Thursday, 3 December 2020

Questions without Notice

National Security

2:57 pm

Photo of Christian PorterChristian Porter (Pearce, Liberal Party, Attorney-General) Share this | Hansard source

I thank the member for the question and for his service to our country through the ADF. As the member knows, our government has no greater priority than keeping Australians safe, and our national intelligence community is absolutely essential in defending Australia's interests against threats to our sovereignty and our security and to further our national interest. On behalf of the government, I want to thank all of the men and women who work tirelessly to keep us safe in our intelligence community.

Proper resourcing of the intelligence community and furnishing the intelligence community with updated legislative tools has being a core focus of our government. Since 2013 we've introduced and passed 19 tranches of national security legislation to ensure that our various national intelligence community agencies are well equipped to meet current and future challenges, but, given the scale and the pace of change in the threat environment that we face, we have to be continually testing whether the legislation, the principles and the structure that underpin the intelligence community are all fit for purpose. That's why in May of 2018 the government commissioned Mr Dennis Richardson AC to conduct a comprehensive review of the legal framework governing the national intelligence community. That has been, and will be, the most significant review since the Hope royal commission in the 1970s and eighties.

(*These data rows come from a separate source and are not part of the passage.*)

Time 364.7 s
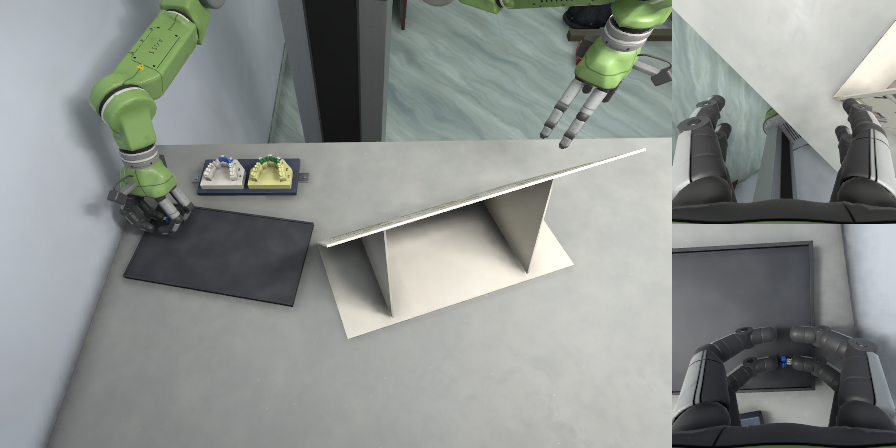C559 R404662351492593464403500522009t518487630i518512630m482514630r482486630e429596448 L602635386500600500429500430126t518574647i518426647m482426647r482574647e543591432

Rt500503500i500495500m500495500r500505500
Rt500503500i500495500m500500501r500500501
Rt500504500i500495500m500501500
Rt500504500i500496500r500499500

I take this opportunity to inform the House that tomorrow the government will release the full unclassified version of that report, which goes to around 1,300 pages. For the further information of the House, I think I can fairly summarise that the essential conclusions of that critical work are that the key principles underpinning Australia's intelligence legislation are sound and of enduring relevance; that the legislation framework, when viewed as a whole, has been well maintained and is largely fit for purpose; and that, also importantly, the work of our agencies to keep us safe has been of extremely high quality and consistently undertaken within the proper limits of the law. Of course, in those 1,300 pages that we will release tomorrow there are also a range of suggestions for improvements, and some of them are very complex. Many of them relate particularly to telecommunications and surveillance devices, and I look forward to working with members opposite on reforms in that area. There is going to be a need for an ongoing evolution in Australia's security agencies, and I can also inform the House that tomorrow, as well releasing the 1,300 pages of the Richardson review, we will be providing at the same time detailed government responses to each recommendation to enable and inform debate going forward on these critical issues and the way in which reform will need to show an evolution in our national security agencies. I'm absolutely confident that this review will provide a sheet anchor for further reform in this very important area, and I look forward to cooperating with the opposition on those matters going forward.